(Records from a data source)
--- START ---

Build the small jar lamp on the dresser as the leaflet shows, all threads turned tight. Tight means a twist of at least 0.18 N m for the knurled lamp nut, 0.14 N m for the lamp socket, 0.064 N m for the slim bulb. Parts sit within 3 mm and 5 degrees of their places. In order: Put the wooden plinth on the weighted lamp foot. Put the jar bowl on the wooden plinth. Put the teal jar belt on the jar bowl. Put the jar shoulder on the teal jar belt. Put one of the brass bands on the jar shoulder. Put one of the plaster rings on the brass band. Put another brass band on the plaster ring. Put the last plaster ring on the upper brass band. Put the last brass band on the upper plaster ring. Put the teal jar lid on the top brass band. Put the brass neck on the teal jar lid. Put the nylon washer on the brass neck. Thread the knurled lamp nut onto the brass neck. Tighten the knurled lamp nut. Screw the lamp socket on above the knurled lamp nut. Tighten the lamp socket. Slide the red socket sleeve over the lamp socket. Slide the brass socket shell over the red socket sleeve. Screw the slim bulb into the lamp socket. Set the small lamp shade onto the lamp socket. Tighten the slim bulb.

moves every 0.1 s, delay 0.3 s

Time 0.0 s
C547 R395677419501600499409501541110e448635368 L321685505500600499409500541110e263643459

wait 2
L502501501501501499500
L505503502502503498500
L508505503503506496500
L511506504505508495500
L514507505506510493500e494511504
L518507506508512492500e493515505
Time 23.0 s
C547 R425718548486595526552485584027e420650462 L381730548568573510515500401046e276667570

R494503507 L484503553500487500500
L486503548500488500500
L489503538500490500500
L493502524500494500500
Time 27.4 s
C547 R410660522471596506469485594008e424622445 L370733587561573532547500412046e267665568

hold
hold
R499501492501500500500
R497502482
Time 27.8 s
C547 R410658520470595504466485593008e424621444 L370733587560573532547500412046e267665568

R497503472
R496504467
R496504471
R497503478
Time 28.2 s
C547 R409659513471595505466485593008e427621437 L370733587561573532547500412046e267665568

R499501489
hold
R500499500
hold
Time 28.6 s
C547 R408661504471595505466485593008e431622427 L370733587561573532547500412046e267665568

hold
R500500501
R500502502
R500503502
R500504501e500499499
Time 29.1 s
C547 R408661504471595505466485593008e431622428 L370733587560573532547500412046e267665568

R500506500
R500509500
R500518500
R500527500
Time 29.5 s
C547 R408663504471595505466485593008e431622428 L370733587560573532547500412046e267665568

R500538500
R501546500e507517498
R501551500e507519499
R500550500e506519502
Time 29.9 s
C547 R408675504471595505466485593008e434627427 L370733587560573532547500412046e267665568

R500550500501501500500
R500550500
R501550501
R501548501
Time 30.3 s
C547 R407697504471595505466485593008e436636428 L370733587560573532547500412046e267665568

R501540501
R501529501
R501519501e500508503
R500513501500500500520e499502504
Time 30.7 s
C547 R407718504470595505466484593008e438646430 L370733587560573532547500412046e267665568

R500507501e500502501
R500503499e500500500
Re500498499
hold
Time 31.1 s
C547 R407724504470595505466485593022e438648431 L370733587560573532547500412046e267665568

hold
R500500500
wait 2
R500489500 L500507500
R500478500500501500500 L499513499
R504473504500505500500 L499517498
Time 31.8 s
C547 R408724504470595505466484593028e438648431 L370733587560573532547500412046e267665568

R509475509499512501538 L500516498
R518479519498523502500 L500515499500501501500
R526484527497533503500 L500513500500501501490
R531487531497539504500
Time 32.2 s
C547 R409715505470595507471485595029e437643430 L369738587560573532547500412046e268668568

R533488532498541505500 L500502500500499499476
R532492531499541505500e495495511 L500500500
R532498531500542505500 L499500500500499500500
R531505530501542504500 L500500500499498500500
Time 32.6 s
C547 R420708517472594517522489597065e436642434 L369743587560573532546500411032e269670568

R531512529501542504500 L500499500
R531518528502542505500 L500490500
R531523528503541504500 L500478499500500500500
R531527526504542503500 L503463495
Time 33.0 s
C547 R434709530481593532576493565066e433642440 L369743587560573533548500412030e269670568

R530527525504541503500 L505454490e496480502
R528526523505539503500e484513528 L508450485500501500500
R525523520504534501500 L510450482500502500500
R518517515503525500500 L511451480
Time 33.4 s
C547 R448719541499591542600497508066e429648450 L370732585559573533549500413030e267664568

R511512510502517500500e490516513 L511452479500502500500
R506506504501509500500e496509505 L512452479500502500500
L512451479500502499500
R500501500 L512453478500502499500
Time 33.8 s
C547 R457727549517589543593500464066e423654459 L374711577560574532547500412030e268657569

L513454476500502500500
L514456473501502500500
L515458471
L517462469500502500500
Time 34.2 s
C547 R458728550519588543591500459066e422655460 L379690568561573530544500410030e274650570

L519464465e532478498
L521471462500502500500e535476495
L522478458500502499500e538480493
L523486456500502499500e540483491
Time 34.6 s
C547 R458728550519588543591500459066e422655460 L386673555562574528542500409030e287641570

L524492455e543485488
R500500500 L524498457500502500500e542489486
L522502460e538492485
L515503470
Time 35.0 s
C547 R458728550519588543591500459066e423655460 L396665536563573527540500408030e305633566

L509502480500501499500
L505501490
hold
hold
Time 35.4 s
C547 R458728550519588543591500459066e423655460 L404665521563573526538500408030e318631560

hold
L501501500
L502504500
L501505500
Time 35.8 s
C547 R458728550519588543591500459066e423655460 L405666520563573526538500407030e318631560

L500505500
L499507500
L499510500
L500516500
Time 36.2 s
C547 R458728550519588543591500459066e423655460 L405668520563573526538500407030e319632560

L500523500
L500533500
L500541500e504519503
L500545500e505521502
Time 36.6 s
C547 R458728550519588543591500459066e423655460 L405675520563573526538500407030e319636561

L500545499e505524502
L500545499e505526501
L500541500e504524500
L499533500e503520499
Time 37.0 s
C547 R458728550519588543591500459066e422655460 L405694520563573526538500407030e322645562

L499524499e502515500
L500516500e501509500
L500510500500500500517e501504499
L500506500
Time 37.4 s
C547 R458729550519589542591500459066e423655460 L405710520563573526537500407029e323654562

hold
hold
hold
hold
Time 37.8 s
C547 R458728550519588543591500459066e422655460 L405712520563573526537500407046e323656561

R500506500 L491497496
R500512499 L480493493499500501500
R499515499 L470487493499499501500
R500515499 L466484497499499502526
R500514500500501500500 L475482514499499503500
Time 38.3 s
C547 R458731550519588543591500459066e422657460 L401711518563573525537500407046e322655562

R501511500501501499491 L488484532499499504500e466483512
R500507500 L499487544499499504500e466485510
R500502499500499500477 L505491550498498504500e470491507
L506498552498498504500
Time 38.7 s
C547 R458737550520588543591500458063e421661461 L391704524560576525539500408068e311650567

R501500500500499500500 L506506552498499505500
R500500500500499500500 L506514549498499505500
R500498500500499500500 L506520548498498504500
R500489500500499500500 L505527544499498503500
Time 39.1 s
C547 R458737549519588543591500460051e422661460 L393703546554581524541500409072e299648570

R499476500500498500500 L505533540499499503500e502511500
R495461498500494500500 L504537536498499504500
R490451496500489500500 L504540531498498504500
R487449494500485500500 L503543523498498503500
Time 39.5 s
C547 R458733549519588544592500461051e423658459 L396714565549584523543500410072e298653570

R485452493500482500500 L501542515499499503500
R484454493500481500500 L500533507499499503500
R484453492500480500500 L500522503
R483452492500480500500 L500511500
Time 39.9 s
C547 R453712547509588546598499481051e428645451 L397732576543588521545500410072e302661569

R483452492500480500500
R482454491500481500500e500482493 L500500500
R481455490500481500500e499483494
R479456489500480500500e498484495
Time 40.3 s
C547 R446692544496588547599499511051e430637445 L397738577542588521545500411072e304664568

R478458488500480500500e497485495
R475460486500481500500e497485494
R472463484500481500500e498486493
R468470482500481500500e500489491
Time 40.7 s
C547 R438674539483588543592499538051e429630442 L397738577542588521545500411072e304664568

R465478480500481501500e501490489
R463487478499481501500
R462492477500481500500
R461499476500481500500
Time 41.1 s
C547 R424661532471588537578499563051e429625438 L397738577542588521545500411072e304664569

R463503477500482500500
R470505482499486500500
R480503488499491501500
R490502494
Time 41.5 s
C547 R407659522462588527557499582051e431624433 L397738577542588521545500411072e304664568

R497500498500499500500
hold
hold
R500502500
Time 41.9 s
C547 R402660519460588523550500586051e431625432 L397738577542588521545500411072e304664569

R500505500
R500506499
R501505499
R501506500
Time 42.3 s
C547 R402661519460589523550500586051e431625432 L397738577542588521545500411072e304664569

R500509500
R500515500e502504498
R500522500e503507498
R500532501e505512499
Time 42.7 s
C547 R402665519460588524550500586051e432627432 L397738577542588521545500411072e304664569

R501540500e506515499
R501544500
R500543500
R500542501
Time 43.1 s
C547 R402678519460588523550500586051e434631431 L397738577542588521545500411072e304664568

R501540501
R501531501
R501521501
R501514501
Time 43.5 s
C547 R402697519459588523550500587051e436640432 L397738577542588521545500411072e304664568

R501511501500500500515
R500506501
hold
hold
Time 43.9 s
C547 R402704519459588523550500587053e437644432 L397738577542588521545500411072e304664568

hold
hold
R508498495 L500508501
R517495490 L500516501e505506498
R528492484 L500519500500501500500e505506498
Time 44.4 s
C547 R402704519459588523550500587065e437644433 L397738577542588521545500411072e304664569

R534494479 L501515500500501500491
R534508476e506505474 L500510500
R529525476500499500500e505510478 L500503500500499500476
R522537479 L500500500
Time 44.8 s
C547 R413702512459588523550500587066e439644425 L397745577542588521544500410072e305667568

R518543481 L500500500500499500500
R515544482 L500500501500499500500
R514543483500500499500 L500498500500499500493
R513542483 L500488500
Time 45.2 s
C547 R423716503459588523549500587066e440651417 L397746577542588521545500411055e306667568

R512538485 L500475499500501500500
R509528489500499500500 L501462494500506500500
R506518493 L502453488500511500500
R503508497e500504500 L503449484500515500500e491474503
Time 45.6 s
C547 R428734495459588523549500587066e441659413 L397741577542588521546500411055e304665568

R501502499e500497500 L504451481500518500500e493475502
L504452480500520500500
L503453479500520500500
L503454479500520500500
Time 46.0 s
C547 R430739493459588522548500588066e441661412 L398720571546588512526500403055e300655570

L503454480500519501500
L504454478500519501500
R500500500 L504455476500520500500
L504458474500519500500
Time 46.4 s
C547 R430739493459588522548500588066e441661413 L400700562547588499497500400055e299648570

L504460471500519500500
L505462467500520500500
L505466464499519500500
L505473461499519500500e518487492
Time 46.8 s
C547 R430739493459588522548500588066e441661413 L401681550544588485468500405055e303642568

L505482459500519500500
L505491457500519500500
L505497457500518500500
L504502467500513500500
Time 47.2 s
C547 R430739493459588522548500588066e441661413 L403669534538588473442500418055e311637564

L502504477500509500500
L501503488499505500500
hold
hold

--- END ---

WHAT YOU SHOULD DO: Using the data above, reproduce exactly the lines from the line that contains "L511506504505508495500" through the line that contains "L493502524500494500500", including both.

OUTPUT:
L511506504505508495500
L514507505506510493500e494511504
L518507506508512492500e493515505
Time 23.0 s
C547 R425718548486595526552485584027e420650462 L381730548568573510515500401046e276667570

R494503507 L484503553500487500500
L486503548500488500500
L489503538500490500500
L493502524500494500500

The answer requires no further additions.